Union supports effort to protect technical excellence and independence

WASHINGTON, DC – As Congress prepares to re-authorize NASA for fiscal year 2009, House Federal Workforce, Postal Service and District of Columbia Subcommittee Chairman Danny Davis and Representative Dennis Kucinich, a member of the Subcommittee, have provided their support to the Civil Servant workforce at NASA. Chairman Davis and Congressman Kucinich, through a letter to the House Science and Technology Committee, have correctly recognized the ongoing damage that the administration is inflicting on NASA’s technical workforce. The administration’s management agenda continues to undermine technical excellence and independence at NASA and elsewhere in the Federal Government by eliminating critical employee protections and making technical experts vulnerable to suppression and coercion.

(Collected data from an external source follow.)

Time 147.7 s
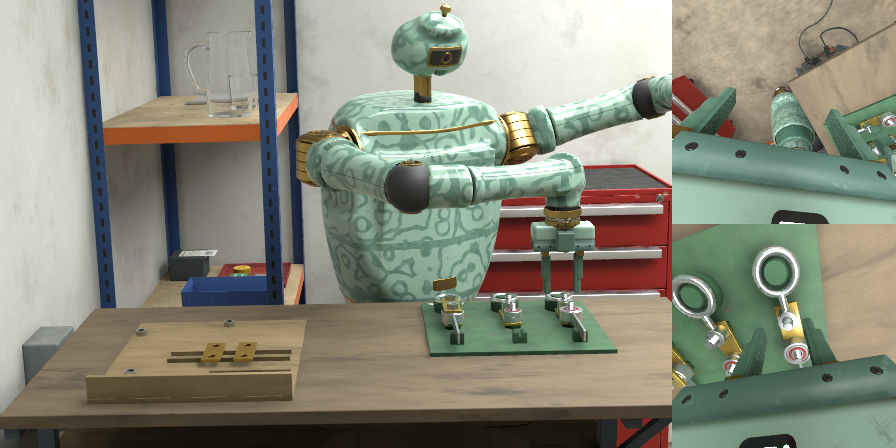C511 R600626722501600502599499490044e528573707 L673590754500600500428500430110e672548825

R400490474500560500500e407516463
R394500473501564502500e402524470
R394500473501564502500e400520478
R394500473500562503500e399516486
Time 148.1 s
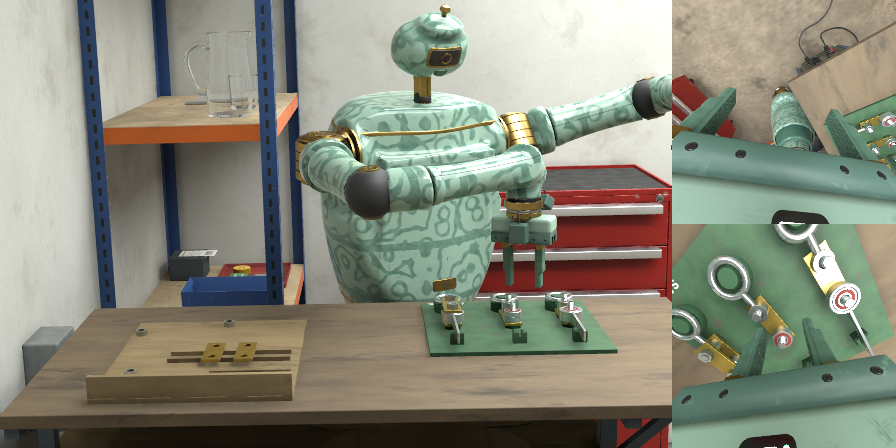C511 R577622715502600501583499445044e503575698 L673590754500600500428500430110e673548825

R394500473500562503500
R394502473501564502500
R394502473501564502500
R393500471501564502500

International Federation of Professional and Technical Engineers (IFPTE) President Gregory Junemann expressed his appreciation for Chairman Davis’ and Rep. Kucinich’s pro-active effort to restore full protection to NASA’s workforce:

“It is only because of civil-service rights, for example, that Dr. Hansen was able not to only survive intense harassment, but also to speak out publicly about the efforts of political appointees at NASA to block publication of objective data on climate change. Unfortunately, over the last 7 years, we have witnessed the disastrous consequences of the Bush administration’s radical agenda to suppress and even to eliminate the voice of technical experts within the Executive Branch. We at IFPTE praise the collective leadership of Chairman Davis and Congressman Kucinich for their progressive effort to address these workforce problems at NASA. The Davis-Kucinich legislative proposals will begin the process of reversing years of neglect and damage as we move into a new Administration.

“The thousands of NASA-employed IFPTE members look forward to the inclusion of the Davis-Kucinich workforce proposals in this year’s NASA re-authorization act.”

The Kucinich-Davis proposals, all of which IFPTE supports, include:

  • Extending the bipartisan layoff moratorium initiated by former House Science Committee Chairman Boehlert in the previous Authorization Act. As long as the specter of a Reduction-In-Force (RIF) looms over employees’ heads, NASA will scare away many of its talented employees and have trouble recruiting new scientists and engineers because they can receive greater financial rewards in the private sector. The undermining of job security through RIF threats, the suppression of intellectual expression, and the outsourcing (or elimination) of much of NASA’s R&D work is making the private sector a more attractive alternative. This proposal will provide a modicum of job stability and make NASA jobs more competitive with those in corporate and academic sectors.
  • Capping the use of term limited appointments at 10%. The second employee harassment tool used to undermine technical excellence and intimidate employees is the making of most new hires second-class employees, placed in term jobs that do not benefit from the full measure of civil-service protections. The pervasive improper use of term positions will allow NASA management to perform large scale layoffs without Congressional or judicial oversight and free from the constraints of civil-service rules for RIFs. This proposal will force NASA to provide standard civil-service rights to all of its employees, except in those few cases where term positions are appropriate.
  • Preventing the expensive & improper re-investigation of low-risk employees.

The Bush Administration has abused legitimate post-911 security concerns to harass loyal long-term NASA employees who do not perform sensitive jobs, with an intrusive invasion of their private financial, medical, and personal lives without any rational link to security. The 9th Circuit Court of Appeals has already imposed an injunction on this process for NASA’s contract workforce at the Jet Propulsion Lab. This proposal will restore the privacy rights of all NASA civil-servant employees pending judicial review.

IFPTE is NASA’s largest civil-servant union, and represents upwards of 85,000 U.S. and Canadian workers in the Private, Public and Federal sectors.